Turner, however, didn’t shoot down Pettinger, but instead encouraged her to perform a song with him on stage. She obliged and a life-changing friendship and artistic collaboration was born. Soon enough the duo – along with drummer Nigel Powell – would gather their instruments and make Horseshoes & Hand Grenades a reality.

“If anything, it was weird how normal and real it felt,” says Pettinger of the experience. “Frank and I had only hung out three billy-the-kid-4times and then we were in a studio together. It was reassuring to me that it was easy and felt very natural. We just wanted to play songs, so there wasn’t much of a point to sit around and talk about it.

“I settled on the album’s title because I like the imagery of luck and destruction,” she adds. “Making the album with Frank, that was the luck side. But, the other side was the year leading up to that…which was a period of great destruction.”

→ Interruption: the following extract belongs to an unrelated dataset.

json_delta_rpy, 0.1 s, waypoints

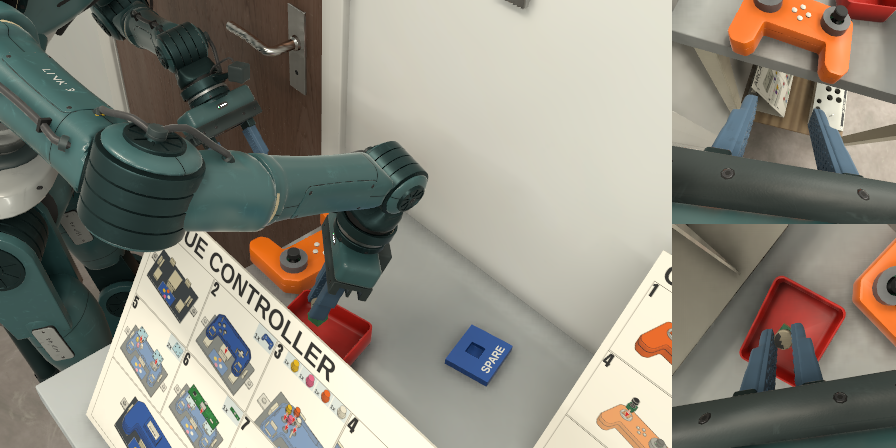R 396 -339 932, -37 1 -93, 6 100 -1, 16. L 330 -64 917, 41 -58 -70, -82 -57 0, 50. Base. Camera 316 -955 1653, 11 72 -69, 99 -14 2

When further touching on Turner’s impact, Pettinger can’t help but sound thoroughly impressed, noting that his presence alone helped her relax in the studio and just play music. With him, Powell, and a label on her side, Pettinger found a circle of support that wasn’t always available to her. As a DIY artist since her teens, Pettinger is now adapting to the feeling of having more people on her side.

“It’s been a lot of years of me doing my own thing, on my own time,” she relays. “That was really fun – and I don’t regret a thing about it – but I’m definitely hoping for more (laughs) for other people’s sake, because I’m happy with where things are. I like my life and I’m happy to be making music, but I’m now aware that other people are involved in this.

She continues: “I don’t know what’s going to happen or what people are going to think [about the album], but I try not to analyze that. You just have to make your music and get it out.”